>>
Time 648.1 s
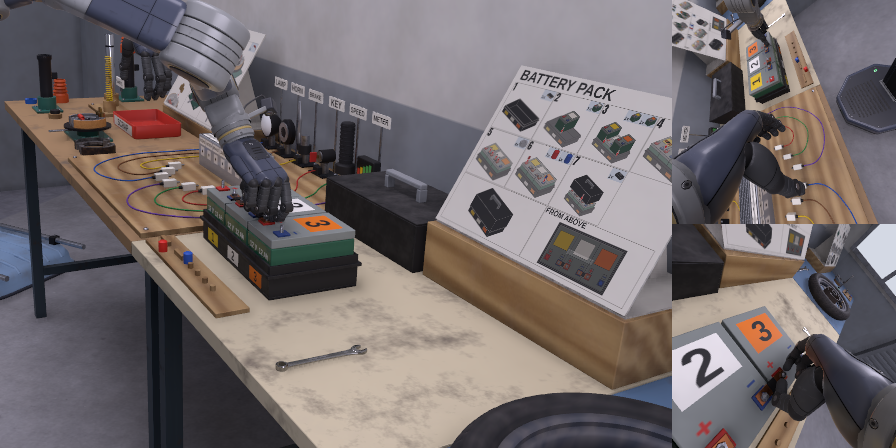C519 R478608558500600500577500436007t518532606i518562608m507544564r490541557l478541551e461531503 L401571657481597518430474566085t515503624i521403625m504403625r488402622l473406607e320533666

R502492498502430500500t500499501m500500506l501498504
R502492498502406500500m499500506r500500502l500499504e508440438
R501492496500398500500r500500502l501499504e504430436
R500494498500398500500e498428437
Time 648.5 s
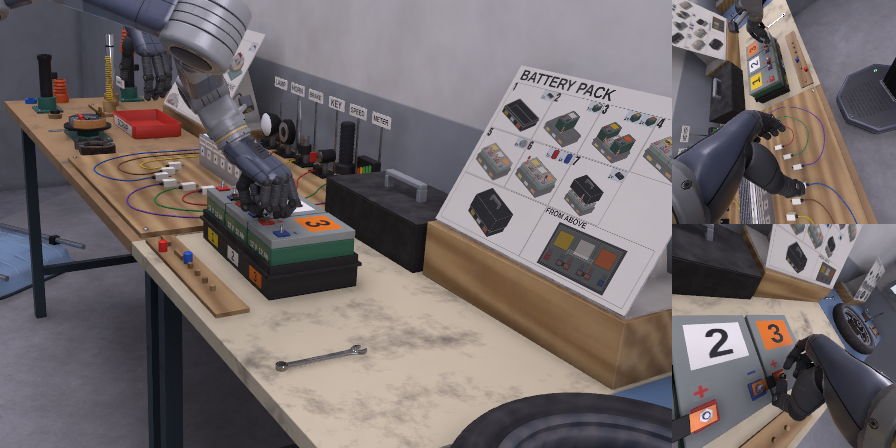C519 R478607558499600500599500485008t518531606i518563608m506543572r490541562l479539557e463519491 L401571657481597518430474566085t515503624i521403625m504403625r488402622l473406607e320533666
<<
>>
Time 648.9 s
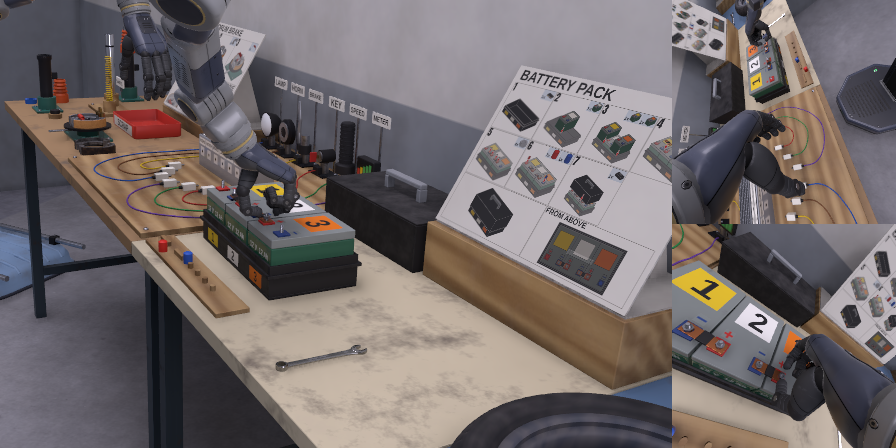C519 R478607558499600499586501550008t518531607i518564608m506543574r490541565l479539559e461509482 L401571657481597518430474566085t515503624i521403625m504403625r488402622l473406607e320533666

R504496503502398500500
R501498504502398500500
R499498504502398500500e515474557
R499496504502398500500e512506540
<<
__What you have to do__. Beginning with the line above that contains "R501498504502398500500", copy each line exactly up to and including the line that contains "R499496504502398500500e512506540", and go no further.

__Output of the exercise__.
R501498504502398500500
R499498504502398500500e515474557
R499496504502398500500e512506540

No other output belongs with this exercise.